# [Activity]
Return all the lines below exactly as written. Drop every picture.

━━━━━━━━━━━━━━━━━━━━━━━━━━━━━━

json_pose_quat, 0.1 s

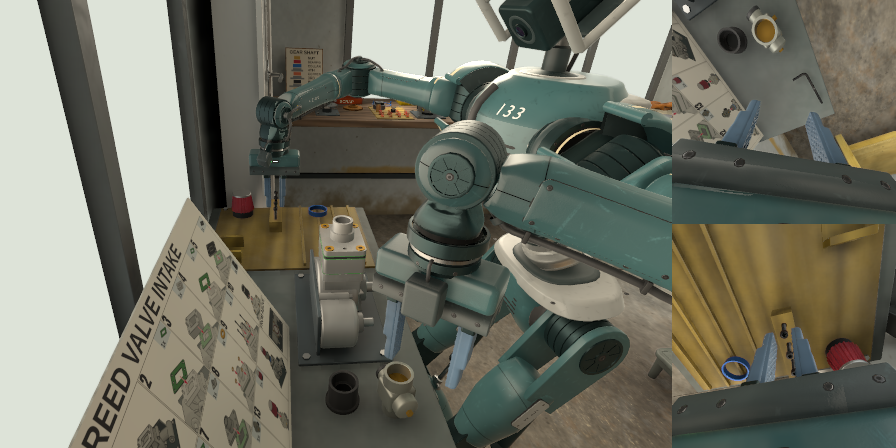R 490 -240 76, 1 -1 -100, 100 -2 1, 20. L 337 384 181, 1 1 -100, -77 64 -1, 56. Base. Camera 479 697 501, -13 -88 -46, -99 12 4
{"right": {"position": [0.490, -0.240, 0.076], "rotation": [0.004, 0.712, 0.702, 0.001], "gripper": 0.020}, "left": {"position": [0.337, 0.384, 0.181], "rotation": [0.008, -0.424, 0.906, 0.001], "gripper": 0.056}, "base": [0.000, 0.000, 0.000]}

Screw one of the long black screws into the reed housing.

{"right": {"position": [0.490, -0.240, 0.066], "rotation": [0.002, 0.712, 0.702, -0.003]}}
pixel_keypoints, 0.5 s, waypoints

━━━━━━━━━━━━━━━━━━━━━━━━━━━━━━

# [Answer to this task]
json_pose_quat, 0.1 s

R 490 -240 76, 1 -1 -100, 100 -2 1, 20. L 337 384 181, 1 1 -100, -77 64 -1, 56. Base. Camera 479 697 501, -13 -88 -46, -99 12 4
{"right": {"position": [0.490, -0.240, 0.076], "rotation": [0.004, 0.712, 0.702, 0.001], "gripper": 0.020}, "left": {"position": [0.337, 0.384, 0.181], "rotation": [0.008, -0.424, 0.906, 0.001], "gripper": 0.056}, "base": [0.000, 0.000, 0.000]}

Screw one of the long black screws into the reed housing.

{"right": {"position": [0.490, -0.240, 0.066], "rotation": [0.002, 0.712, 0.702, -0.003]}}
pixel_keypoints, 0.5 s, waypoints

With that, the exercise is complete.